No. It made changes to draft, “preliminary tentative” assessments released in November 2018 during the final phase of the reassessment. It was expected that modifications would be made as additional data became available before the county released its new assessment roll in January.
The county made the often minor adjustments after meeting in person or by telephone with 14,000 property owners and reviewing additional, more recent data, County Assessor David Moog said. In the county’s last major reassessment in 2003, even more adjustments were made — 150,000.
Didn’t the county inaccurately estimate how the reassessment would affect taxes in notices it sent out?
No, but it made mistakes that didn’t help its credibility. No errors have been reported in the estimates the county sent out late last year on how tax bills would be affected by the reassessment.
But the notices still contained an error.

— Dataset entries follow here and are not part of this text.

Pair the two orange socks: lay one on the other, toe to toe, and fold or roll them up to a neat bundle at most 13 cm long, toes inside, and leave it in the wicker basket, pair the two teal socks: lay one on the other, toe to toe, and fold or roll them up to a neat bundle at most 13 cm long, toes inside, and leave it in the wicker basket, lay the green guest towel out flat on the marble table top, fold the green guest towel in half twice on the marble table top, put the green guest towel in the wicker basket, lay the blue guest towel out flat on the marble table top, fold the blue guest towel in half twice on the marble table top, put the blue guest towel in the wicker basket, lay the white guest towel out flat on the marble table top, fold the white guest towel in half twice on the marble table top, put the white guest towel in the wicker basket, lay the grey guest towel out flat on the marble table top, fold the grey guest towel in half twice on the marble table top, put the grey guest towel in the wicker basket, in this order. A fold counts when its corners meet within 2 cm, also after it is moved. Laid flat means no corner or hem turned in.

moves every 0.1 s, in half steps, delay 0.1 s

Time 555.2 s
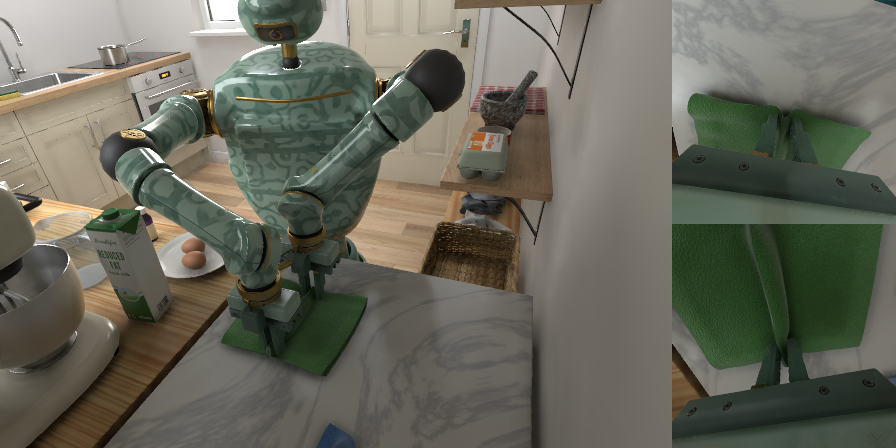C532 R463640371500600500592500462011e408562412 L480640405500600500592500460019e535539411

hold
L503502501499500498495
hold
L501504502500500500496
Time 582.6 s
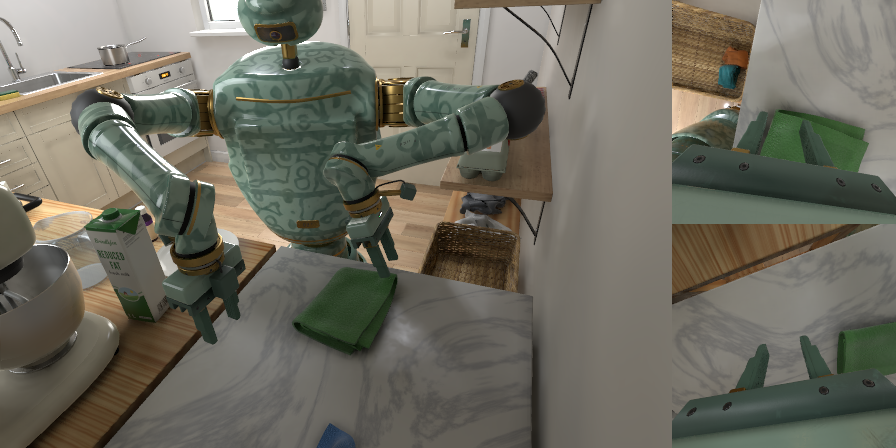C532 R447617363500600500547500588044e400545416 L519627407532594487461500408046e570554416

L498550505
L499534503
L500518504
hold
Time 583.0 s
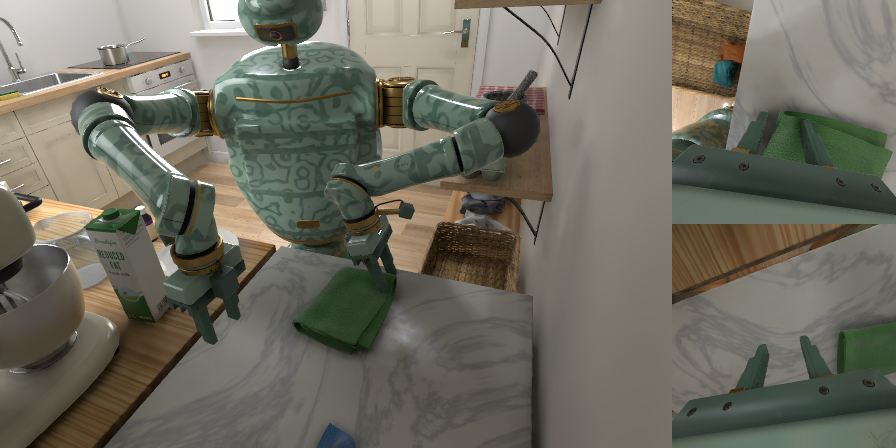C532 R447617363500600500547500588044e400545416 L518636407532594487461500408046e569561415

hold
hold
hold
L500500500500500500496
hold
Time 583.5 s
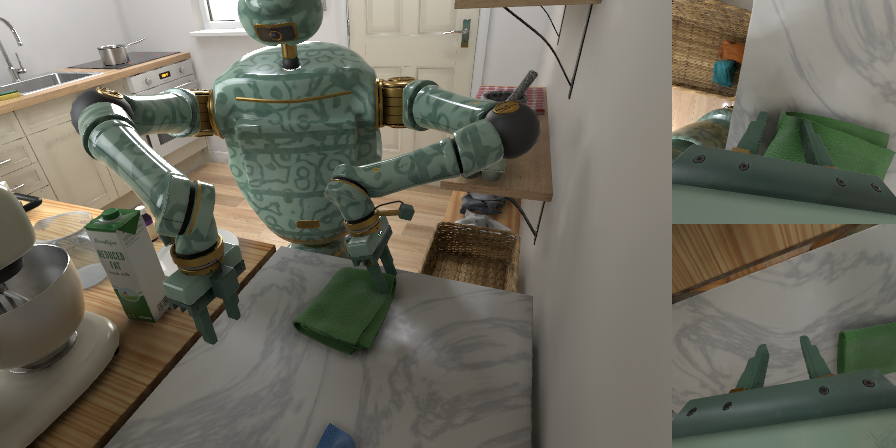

It was in historical information provided to property owners to help evaluate their new preliminary tax bill estimates and assessments. For one of those historical numbers — the market value — the county failed to account for 60,000 assessment challenge reductions awarded in the previous tax year. Officials replaced the notices, which appeared online, in eight days with new ones marked “amended” and containing the correct value. But it didn’t announce or explain this until Newsday reported on the move three days later.
Did the reassessment double count the impact a property's neighborhood has on its value?
It was only counted once. Confusion has come from the county's widely used method of valuing property.
That statistical modeling approach, another improvement on past methods, uses dozens of home sales from a wide area to more accurately measure how much each component of a home adds to its value.
Among the property characteristics the model values are things like square footage, number of bedrooms, decks, pools and proximity to railroad tracks. The region the sales are drawn from affects the value of those components, but does not fully account for the effect a home’s specific location may have on its worth. For that, the model includes two additional components capturing the value added by the property’s neighborhood and block.